Announcement

Collapse
No announcement yet.

resident/attending couple with dual student loans

Collapse
X
 
  • Filter
  • Time
  • Show
Clear All
new posts

  • resident/attending couple with dual student loans

    First time poster here. I will be getting married later this year and we are trying to decide how best to approach our student loans. I am a PGY-3 in a 5 year residency (am planning on doing a 1 year fellowship after) and my fiancé is also a resident but will be starting as an attending this July just before we get married. Between us, we have about $485K in federal student loans ($234K for me, $251K for my fiancé), with the majority of all of these at 6.55% on an IBR payment plan.

    We’ve roughly estimated that our combined household income for 2017 will end up being around $175K (pre-tax) and for the years after that while I am still a resident that it will be around $230K (pre-tax).

    First, wondering if it is best if we file married filing jointly vs married filing separately. I realize if we do jointly there are tax benefits, but then would that also mean that both of us would be required to make “attending size” monthly payments towards our student loans since we would have a sizeable household gross income? If we did married filing separately, then would only my fiancé be required to make to the sizeable monthly payments on her loans as she would be the one generating income? How much does the federal loan service factor in if two people in your household have significant loans and would this decrease our required monthly payments.

    Next, we were thinking it would be wise to reconsolidate at least her loans. If we did this, how would it factor into the above scenario? Would we then be making a large payment to the consolidated loan company and also then a large payment to the federal loan service for my loans which now, in the government’s eyes, are the only loans we have? What if we both reconsolidated our loans when she became an attending? Are there any loan reconsolidation companies out there that would let me make smaller monthly payments on my loans while I am still in residency/fellowship? Should we reconsolidate all our loans together into one lump sum principal or use separate companies for each of our loans?

    I will say, we are trying to get rid of these loans asap.

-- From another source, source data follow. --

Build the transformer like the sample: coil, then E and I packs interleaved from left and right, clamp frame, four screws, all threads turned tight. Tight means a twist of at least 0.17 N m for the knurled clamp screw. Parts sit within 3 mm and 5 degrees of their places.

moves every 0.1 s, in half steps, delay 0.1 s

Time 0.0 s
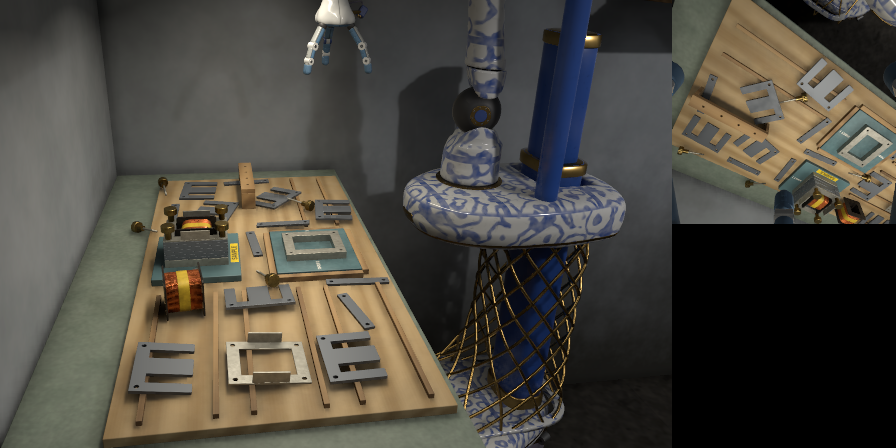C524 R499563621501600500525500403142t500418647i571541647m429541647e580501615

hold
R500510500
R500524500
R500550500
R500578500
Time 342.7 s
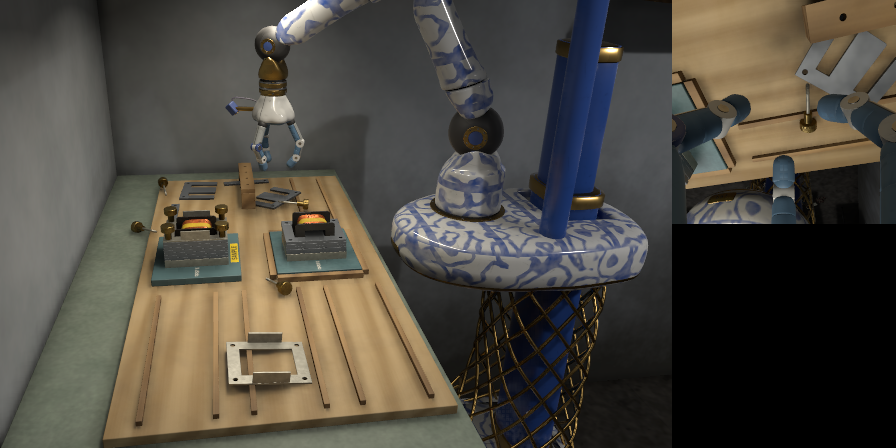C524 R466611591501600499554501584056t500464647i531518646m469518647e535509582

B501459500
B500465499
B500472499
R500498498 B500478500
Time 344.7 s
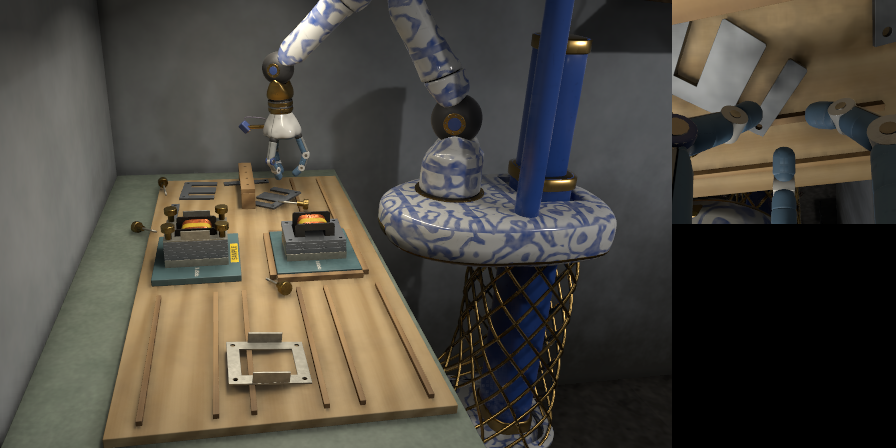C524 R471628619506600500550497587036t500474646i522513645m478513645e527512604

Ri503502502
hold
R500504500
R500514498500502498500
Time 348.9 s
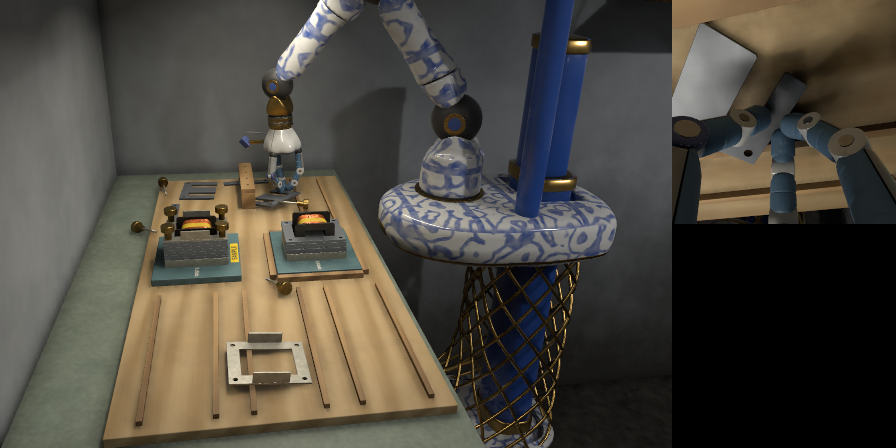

I am just trying to figure out if the best course of action is to put my loans on the backburner making the smallest required payments possible while we try to eliminate her loans first and then later can knock my loans out fairly quickly once we are both earning attending salaries.

    Thanks in advance for any advice.

  • #2
    If you guys are interested in knocking the loans out as fast as possible then refinancing hers and aggressively paying them down while you finish training is probably the best idea.  That should definitely be doable on an attending salary over the next three years.

    For your loans there's some more balancing.  Have you been paying in IBR for all of residency?  If so then by the time you are done with fellowship you will only have four years of payments until forgiveness.  You could probably have your wife's loans paid off or close by the time your full loan payments start.

    If you aren't interested in an employed position after fellowship and are sure you want to go into private practice, then you could try to have your loans refinanced as well, with DRB or common bond for the low monthly payments during training (I would make sure that the repayment isn't going to start until at the end of fellowship though, otherwise that could be a rude surprise).

     

    If you know what both of your career plans are, and if you want to pursue PSLF, then you can get a better answer.

    Comment


    • #3
      I agree with futuredoc.  Plus, it should be pretty easy for you guys to keep living like residents since you'll still be a resident.  No reason to upgrade your lifestyles.  Just pay yourselves enough money to live on each month (and maybe a little extra for a vacation or two) and take the rest of what she's making and throw it at her loans.  Since they are all the same interest rate just start hitting the smallest balances first so you'll start seeing some "Paid in Full" notices in your inbox relatively quickly.  It will feel good.  And by time you are done with training, hers will be gone and you guys can upgrade your lives a little.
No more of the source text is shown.